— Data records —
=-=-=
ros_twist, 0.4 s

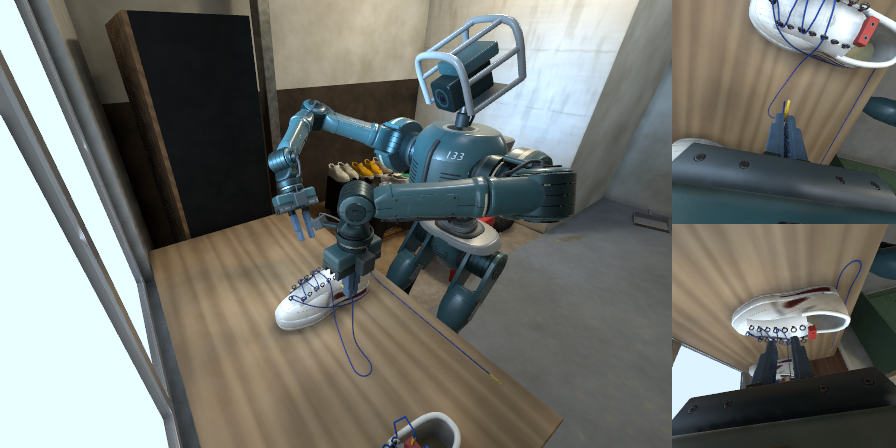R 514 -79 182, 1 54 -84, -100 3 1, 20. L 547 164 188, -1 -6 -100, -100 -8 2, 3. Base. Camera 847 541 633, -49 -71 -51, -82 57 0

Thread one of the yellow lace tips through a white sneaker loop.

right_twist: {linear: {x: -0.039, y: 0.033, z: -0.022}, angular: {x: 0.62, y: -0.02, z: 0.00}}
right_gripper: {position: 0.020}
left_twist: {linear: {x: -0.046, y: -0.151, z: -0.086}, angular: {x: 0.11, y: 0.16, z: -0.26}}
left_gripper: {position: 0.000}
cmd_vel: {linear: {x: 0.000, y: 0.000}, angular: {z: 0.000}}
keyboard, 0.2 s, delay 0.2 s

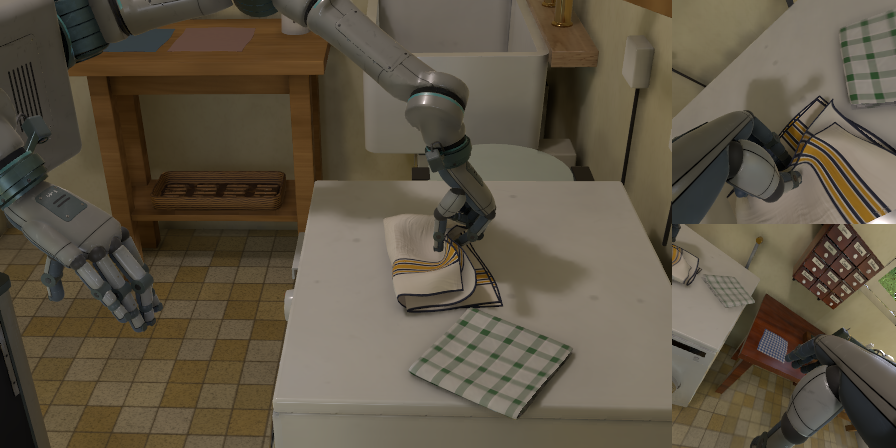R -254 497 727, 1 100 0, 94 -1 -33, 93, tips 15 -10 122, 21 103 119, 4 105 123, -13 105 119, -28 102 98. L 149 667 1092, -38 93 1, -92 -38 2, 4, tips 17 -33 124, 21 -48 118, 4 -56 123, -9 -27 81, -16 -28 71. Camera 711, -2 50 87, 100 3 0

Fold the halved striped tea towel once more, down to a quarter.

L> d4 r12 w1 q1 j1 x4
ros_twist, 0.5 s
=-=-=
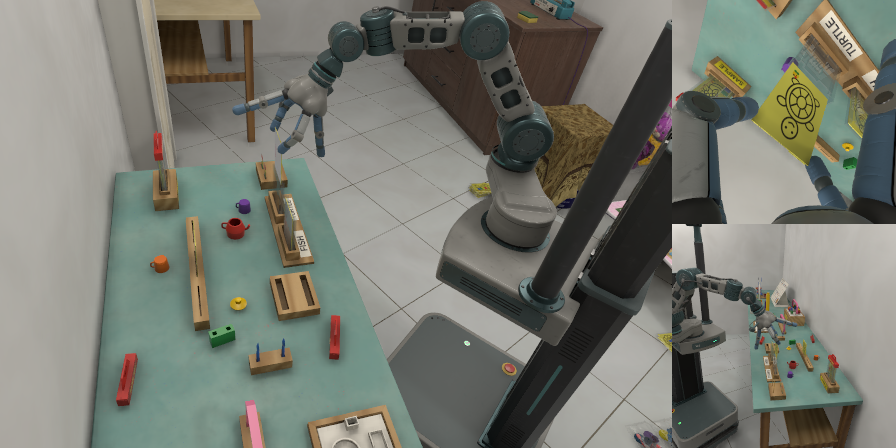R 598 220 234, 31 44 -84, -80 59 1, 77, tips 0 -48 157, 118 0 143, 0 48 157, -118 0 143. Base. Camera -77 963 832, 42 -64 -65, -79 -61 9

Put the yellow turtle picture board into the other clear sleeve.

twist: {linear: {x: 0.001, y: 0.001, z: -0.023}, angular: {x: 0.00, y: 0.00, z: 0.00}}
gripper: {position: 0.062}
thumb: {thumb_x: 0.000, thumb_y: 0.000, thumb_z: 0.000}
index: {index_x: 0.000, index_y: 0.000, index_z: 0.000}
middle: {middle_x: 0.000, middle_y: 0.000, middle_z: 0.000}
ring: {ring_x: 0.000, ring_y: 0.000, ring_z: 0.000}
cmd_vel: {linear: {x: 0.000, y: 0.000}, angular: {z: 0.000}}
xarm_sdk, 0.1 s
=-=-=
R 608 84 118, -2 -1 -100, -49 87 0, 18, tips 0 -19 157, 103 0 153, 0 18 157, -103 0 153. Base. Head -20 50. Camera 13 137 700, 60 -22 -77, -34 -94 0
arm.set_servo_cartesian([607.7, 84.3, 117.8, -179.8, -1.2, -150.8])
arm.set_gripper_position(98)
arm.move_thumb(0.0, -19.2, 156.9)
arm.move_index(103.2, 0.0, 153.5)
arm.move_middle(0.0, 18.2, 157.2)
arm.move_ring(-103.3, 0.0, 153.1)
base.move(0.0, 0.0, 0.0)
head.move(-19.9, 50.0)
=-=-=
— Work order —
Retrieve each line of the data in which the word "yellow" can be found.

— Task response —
Thread one of the yellow lace tips through a white sneaker loop.
Put the yellow turtle picture board into the other clear sleeve.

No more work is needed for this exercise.